Cabal fails when I want install unicode-aware regex library

I want to use a unicode-aware regex. I have read that regex-compat-tdfa is the way to go. However when I issue

cabal install regex-compat-tdfa

I get the following error:

Resolving dependencies...
cabal: Could not resolve dependencies:
[__0] trying: regex-compat-tdfa-0.95.1.4 (user goal)
[__1] next goal: base (dependency of regex-compat-tdfa +/-newbase
+/-splitbase)
[__1] rejecting: base-4.16.4.0/installed-4.16.4.0 (conflict: regex-compat-tdfa
+/-newbase +/-splitbase => base<4.15)
[__1] rejecting: base-4.18.0.0, base-4.17.1.0, base-4.17.0.0, base-4.16.4.0,
...
base-4.1.0.0, base-4.0.0.0, base-3.0.3.2, base-3.0.3.1 (constraint from
non-upgradeable package requires installed instance)
[__1] fail (backjumping, conflict set: base, regex-compat-tdfa)
After searching the rest of the dependency tree exhaustively, these were the
goals I've had most trouble fulfilling: base, regex-compat-tdfa

Is regex-compat-tdfa not compatible? Or do I need to install it differently?

Unfortunately, it’s not compatible. The most important line in that error message is:

[__1] rejecting: base-4.16.4.0/installed-4.16.4.0 (conflict: regex-compat-tdfa
+/-newbase +/-splitbase => base<4.15)

According to this error, you have base-4.16.4.0 installed, but regex-compat-tdfa-0.95.1.4 requires base<4.15, and cabal can’t resolve this incompatibility.

If you search for regex-compat-tdfa on Hoogle with set: stackage, you get the message “Not on Stackage, so not searched”, which is a sign that the package may not be up to date.

Also, on the Hackage page, it says the package was last uploaded in 2012 (although there was a revision in 2022). And going to this bug tracker issue tells the rest of the story: the package isn’t being maintained and doesn’t work with GHC >= 9.0.

So, as far as I can see, your options are:

  • Download regex-compat-tdfa-0.95.1.4 yourself (not using cabal) and patch it manually
  • Use an earlier version of base (and since GHC versions are tied to base versions, that means using an earlier version of GHC too)
  • Give up on regex-compat-tdfa and look for another library

Thank you, @gcox. I guess regex-compat-tdfa isn’t a good choice then.

Are there other unicode-aware Regex libs? From what I understand, regex-compat is not unicode aware - or am I mistaken?
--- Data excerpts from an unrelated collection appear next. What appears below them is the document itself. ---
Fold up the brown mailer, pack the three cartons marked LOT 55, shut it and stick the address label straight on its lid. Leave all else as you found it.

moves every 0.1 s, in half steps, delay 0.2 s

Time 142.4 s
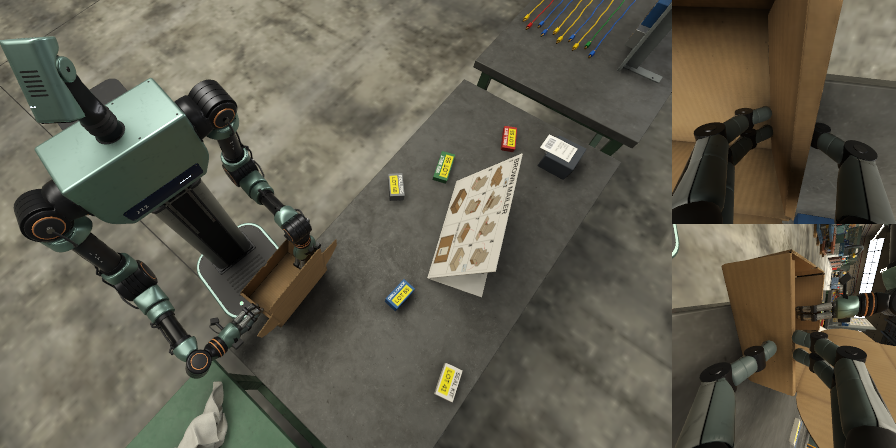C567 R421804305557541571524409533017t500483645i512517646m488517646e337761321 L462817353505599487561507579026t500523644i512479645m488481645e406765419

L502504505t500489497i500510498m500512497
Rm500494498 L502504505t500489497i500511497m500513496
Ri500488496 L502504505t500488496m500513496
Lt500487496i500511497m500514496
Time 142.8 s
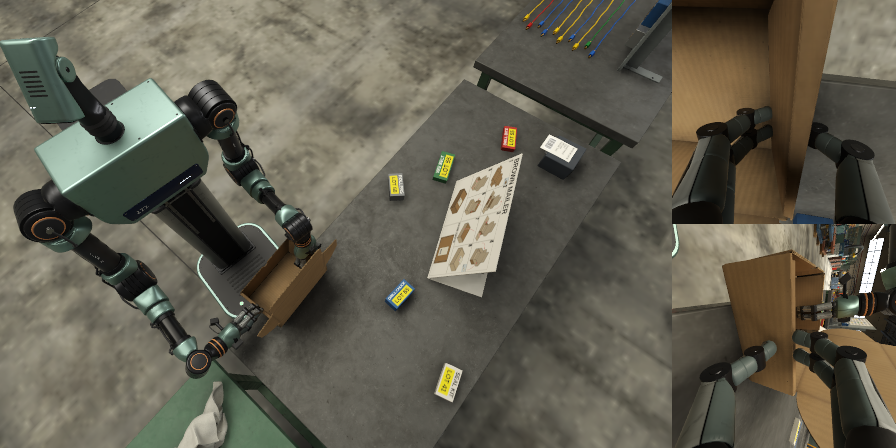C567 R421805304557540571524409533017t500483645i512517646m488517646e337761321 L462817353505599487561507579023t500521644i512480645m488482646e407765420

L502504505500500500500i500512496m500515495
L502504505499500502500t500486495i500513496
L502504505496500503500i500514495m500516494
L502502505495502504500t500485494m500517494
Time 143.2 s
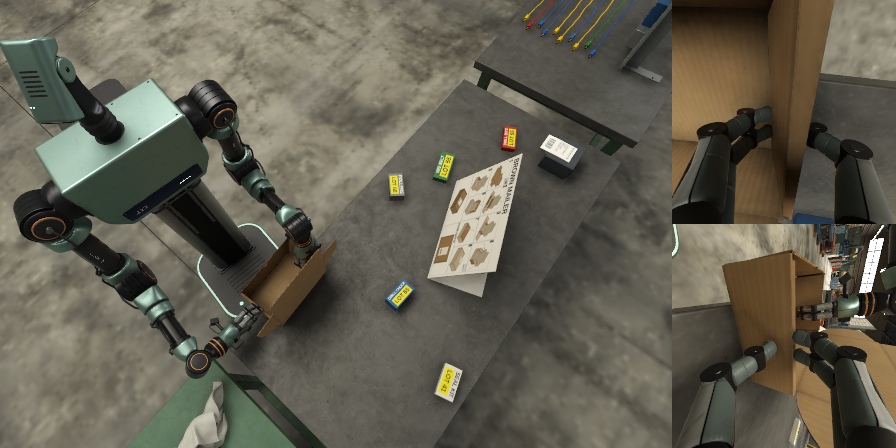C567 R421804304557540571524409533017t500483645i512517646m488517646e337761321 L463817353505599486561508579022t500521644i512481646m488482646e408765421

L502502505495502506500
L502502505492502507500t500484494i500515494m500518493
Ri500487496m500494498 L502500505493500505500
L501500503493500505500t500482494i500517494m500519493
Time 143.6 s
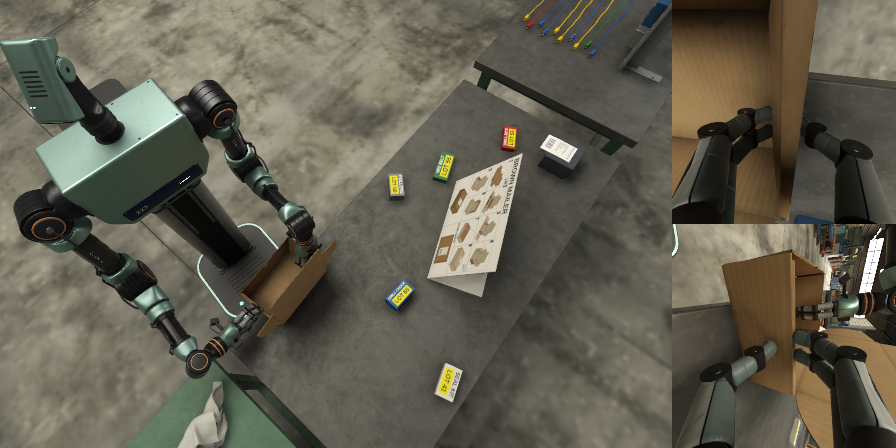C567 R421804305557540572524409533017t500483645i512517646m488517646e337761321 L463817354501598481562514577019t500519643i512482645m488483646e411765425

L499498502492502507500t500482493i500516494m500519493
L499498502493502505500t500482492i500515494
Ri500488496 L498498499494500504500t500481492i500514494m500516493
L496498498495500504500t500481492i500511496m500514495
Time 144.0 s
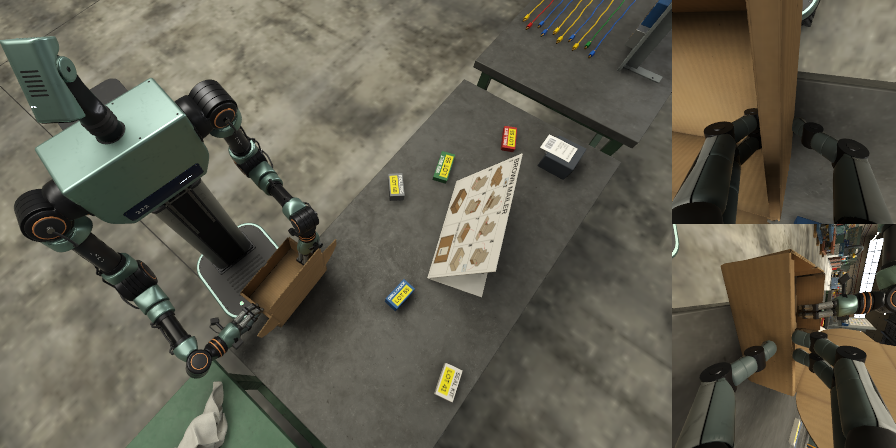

You appear to be right that regex-compat does not support Unicode. It’s based on regex-posix, which says in its documentation:

Note that the posix library works with single byte characters, and does not understand Unicode. If you need Unicode support you will have to use a different backend.

There is regex-tdfa, which says it does have Unicode support:

Depending on the text being searched this package supports Unicode. The [Char], Text, Text.Lazy, and (Seq Char) text types support Unicode. The ByteString and ByteString.Lazy text types only support ASCII.

Also text-icu has Data.Text.ICU.Regex. Since ICU is a Unicode library, it should definitely be Unicode aware.

But I don’t think I’ve ever actually used these. There may be other better choices too.

Just to ask. Could you try cabal install --allow-newer=base regex-compat-tdfa? . This tells cabal to try to compile with newer versions of base even if it is out of the range.

Also notice that running cabal install some-lib is almost always a bad idea. You may think that the command does something similar as pip install some-lib but it doesn’t

1 Like

regex-tdfa is pretty widely used:

Reverse Dependencies

130 direct, 3487 indirect

So it can’t be a bad choice.

3 Likes

regex-rure binds to a Rust library (which is unicode-aware)